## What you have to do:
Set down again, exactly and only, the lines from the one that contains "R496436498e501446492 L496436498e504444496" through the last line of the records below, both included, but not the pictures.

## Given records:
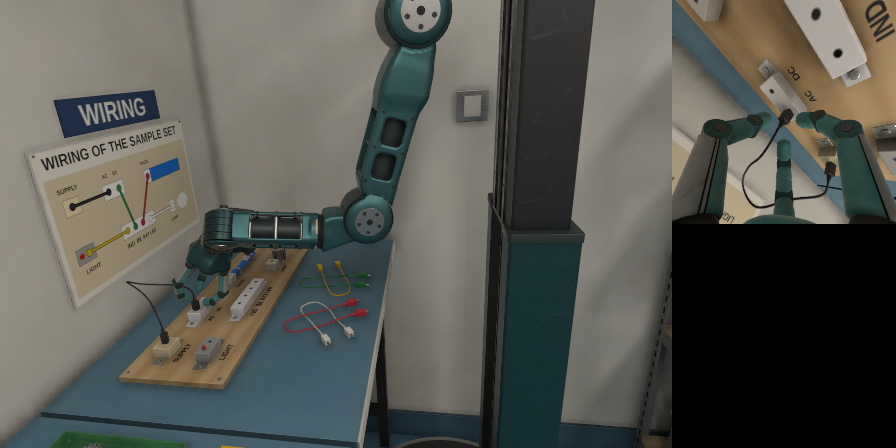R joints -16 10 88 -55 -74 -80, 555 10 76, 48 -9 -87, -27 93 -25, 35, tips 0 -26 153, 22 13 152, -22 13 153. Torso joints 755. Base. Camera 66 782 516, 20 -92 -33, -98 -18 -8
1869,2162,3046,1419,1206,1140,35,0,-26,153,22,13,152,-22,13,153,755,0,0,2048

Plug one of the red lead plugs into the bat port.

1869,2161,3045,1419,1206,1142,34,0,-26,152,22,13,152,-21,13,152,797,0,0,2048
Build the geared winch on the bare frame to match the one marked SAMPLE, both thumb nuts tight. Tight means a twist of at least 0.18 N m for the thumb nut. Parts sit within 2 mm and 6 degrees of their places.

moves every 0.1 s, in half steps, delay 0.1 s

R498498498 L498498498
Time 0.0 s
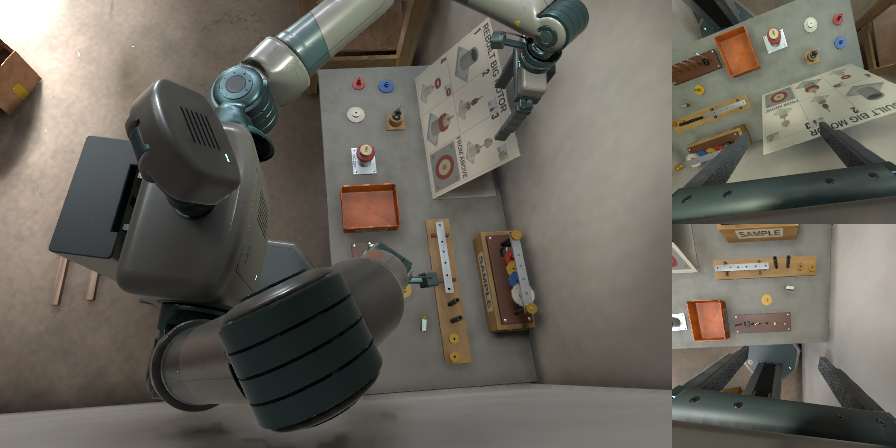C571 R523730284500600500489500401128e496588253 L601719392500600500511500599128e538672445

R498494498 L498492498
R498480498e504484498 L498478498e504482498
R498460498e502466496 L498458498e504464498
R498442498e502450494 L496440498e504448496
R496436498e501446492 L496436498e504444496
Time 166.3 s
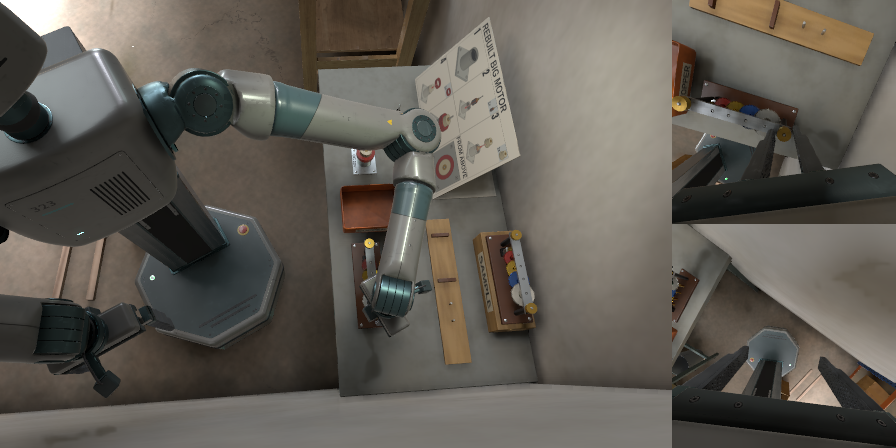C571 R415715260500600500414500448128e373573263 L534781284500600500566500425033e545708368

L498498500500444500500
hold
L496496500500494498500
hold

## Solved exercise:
R496436498e501446492 L496436498e504444496
Time 166.3 s
C571 R415715260500600500414500448128e373573263 L534781284500600500566500425033e545708368

L498498500500444500500
hold
L496496500500494498500
hold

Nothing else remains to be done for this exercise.